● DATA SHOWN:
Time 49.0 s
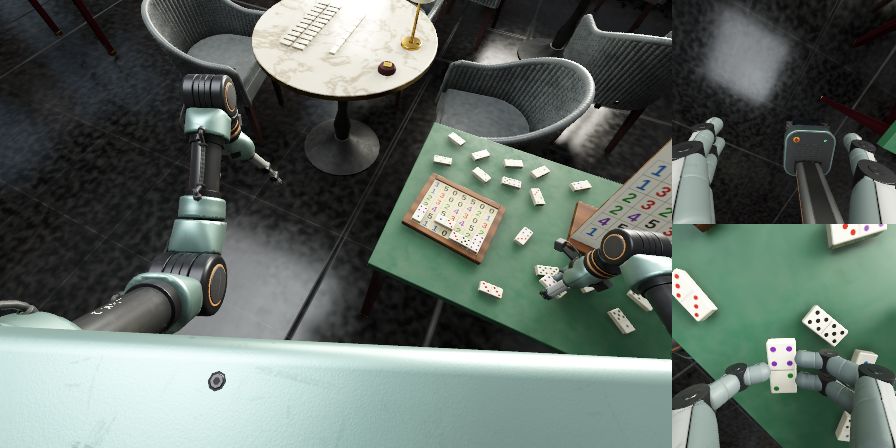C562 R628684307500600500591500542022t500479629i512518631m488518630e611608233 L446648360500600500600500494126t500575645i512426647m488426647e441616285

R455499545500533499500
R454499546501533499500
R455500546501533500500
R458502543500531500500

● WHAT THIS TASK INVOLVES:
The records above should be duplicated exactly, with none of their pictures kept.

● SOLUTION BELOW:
Time 49.0 s
C562 R628684307500600500591500542022t500479629i512518631m488518630e611608233 L446648360500600500600500494126t500575645i512426647m488426647e441616285

R455499545500533499500
R454499546501533499500
R455500546501533500500
R458502543500531500500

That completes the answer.